Arbitrating Sovereignty? Lessons from Energía y Renovación v. Guatemala and Seda v. Colombia - Chapter 33 - Law and Practice of International Arbitration: Essays in Honor of John Fellas
Originally from The Law and Practice of International Arbitration: Essays in Honor of John Fellas – Preview Page
Under modern international law, there is a slightly prevailing and yet contested view2 that sovereignty is a fundamental concept.3 Despite centuries of debate among legal scholars about the exact definition of sovereignty,4 one can flesh out that it is a state’s attribute of exercising full legal powers within its territory.5 Ornamented with footnotes and struck by caveats added by the ever-evolving international political landscape, the premise still holds true that states have, or at least, attempt to have, complete legal competence and political dominance within their territories.
International legal theory has drawn an external dimension of sovereignty: the principle of sovereign equality.6 But more than that, it is the holy grail of international law and friendly relations.7 It is the invisible forcefield that deactivates conflict on the brink of an outbreak, a concept tasked with the important mission of gatekeeping the international legal order. This principle fuels the fantasy that all States stand on equal footing, creating the illusion that the Hobbesian state of nature in international [dis]order has been replaced by diplomacy and mechanisms of peaceful dispute resolution. Sovereign equality is the guardian of a state’s authority within its territorial bounds. It holds the promise that this power cannot be surrendered at the will of another State. But what happens when the challenge to this “wannabe” sacred authority comes not from another State, but from an individual, or a corporation?

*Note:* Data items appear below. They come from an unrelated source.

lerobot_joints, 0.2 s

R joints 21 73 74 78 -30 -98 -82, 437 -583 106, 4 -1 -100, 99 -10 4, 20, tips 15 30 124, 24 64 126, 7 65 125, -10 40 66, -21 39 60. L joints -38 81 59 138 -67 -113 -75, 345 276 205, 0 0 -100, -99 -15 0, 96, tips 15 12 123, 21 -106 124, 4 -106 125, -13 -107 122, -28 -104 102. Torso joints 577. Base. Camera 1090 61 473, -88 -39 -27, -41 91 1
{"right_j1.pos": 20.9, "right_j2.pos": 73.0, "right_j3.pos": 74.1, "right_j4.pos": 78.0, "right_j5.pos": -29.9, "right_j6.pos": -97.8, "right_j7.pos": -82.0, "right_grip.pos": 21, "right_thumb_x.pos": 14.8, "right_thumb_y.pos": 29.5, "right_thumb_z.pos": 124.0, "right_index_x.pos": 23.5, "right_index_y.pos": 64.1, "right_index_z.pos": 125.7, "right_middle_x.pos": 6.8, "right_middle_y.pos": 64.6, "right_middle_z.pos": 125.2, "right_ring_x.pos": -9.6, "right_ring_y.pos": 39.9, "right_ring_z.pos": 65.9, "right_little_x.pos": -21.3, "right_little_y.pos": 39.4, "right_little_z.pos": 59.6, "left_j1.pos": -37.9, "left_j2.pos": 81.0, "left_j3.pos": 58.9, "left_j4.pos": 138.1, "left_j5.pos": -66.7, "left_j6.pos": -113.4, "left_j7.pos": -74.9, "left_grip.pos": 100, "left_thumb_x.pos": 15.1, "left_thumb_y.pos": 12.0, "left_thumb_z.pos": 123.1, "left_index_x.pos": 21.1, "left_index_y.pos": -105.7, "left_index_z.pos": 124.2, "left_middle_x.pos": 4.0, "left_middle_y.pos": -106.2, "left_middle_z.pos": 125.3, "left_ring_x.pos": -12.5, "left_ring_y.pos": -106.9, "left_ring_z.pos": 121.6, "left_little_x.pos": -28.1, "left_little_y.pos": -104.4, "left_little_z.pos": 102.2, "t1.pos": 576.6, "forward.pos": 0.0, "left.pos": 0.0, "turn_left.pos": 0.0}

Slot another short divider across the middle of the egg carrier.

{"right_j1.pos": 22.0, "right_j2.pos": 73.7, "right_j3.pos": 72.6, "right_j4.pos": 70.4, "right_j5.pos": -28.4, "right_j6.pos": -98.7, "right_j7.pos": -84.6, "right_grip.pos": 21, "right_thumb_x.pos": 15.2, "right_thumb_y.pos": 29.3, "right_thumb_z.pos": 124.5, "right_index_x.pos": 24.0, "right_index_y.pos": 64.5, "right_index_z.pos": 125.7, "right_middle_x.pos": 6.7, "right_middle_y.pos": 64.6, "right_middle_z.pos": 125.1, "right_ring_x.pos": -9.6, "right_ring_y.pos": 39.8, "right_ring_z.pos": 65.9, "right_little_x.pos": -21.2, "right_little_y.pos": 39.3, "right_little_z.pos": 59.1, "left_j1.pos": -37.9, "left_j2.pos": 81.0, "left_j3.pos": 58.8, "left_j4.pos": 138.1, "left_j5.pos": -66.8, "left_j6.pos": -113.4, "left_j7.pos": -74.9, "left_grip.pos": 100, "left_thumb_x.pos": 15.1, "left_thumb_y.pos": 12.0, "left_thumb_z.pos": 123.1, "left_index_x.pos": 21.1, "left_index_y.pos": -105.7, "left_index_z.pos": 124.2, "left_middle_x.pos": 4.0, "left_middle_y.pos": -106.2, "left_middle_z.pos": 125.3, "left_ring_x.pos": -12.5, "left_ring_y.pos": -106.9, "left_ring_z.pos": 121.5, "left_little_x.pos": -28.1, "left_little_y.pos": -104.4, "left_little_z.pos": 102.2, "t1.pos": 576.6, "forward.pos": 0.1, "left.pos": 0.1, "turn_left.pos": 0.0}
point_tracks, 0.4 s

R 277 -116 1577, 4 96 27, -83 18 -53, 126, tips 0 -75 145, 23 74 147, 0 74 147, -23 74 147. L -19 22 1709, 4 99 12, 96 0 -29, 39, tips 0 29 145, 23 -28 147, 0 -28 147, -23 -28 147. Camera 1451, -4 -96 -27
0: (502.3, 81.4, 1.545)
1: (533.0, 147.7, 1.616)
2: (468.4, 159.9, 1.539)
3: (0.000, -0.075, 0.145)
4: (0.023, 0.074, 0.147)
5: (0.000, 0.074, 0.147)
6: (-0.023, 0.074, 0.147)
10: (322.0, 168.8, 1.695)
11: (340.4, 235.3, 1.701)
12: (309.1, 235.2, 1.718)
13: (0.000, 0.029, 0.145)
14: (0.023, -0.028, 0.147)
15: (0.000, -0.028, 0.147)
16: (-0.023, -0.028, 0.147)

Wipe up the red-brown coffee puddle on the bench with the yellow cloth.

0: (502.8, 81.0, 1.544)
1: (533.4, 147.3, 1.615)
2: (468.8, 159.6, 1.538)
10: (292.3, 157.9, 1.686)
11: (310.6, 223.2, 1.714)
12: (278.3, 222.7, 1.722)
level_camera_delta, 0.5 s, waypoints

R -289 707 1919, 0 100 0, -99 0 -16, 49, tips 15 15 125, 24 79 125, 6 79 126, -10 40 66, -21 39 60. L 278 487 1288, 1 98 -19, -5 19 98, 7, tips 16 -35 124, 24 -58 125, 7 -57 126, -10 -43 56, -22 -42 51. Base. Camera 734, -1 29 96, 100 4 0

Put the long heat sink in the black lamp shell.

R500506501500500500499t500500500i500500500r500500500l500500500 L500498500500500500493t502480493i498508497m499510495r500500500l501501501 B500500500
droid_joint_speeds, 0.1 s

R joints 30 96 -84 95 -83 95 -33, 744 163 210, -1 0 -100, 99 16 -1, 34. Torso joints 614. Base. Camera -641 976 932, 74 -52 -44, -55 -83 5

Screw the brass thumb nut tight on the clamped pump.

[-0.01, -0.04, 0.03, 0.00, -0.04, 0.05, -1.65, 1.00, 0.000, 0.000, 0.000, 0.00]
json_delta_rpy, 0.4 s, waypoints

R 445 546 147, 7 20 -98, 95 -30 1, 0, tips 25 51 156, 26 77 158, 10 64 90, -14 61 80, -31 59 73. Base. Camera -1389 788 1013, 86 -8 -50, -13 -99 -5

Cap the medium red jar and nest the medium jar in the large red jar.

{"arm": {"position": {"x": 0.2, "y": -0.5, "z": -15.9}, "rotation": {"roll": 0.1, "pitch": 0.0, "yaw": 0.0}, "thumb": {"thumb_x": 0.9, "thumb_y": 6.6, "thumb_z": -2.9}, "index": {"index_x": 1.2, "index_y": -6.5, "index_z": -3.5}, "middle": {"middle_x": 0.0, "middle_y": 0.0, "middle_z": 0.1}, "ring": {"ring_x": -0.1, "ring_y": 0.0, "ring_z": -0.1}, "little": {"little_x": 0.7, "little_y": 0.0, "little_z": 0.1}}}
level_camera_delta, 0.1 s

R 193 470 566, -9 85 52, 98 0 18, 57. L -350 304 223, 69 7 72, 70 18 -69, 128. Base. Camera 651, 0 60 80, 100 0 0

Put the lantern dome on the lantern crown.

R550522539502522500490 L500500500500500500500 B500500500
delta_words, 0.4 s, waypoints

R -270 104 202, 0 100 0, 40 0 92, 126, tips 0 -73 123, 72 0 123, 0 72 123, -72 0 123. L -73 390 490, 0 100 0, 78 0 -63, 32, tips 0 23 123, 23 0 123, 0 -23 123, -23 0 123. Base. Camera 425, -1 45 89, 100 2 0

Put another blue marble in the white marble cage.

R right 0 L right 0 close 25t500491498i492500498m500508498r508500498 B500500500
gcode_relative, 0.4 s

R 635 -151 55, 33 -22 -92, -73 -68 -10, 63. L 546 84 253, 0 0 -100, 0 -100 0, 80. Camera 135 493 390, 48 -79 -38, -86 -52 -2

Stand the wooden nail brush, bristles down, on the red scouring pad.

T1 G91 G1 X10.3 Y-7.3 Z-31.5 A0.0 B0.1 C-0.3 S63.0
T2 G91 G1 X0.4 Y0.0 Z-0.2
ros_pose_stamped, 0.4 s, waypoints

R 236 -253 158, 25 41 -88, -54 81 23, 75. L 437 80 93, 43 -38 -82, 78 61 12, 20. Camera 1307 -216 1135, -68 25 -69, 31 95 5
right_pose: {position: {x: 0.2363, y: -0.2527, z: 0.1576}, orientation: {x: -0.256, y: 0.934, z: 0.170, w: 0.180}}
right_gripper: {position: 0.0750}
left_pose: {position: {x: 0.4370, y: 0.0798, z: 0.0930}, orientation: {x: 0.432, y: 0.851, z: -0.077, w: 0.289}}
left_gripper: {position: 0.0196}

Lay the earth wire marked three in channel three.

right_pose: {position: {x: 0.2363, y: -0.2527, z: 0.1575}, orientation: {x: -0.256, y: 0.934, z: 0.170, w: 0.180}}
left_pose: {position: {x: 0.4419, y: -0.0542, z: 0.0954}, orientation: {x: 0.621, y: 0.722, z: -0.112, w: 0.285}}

Admittedly, one could affirm, quite lightly, that every time a state consents to be bound by a treaty it gives away a tiny piece of its sovereignty. However, when a state consents to the jurisdiction of an arbitral tribunal to solve disputes under an investment treaty, this is certainly not a carte blanche for the arbitrators to decide on matters that are within the sovereign purview of a state. It is a matter of degree and nuance. In this sense, the contemporary configuration of investment arbitration has undoubtedly set a slippery slope towards judicial intervention in internal affairs.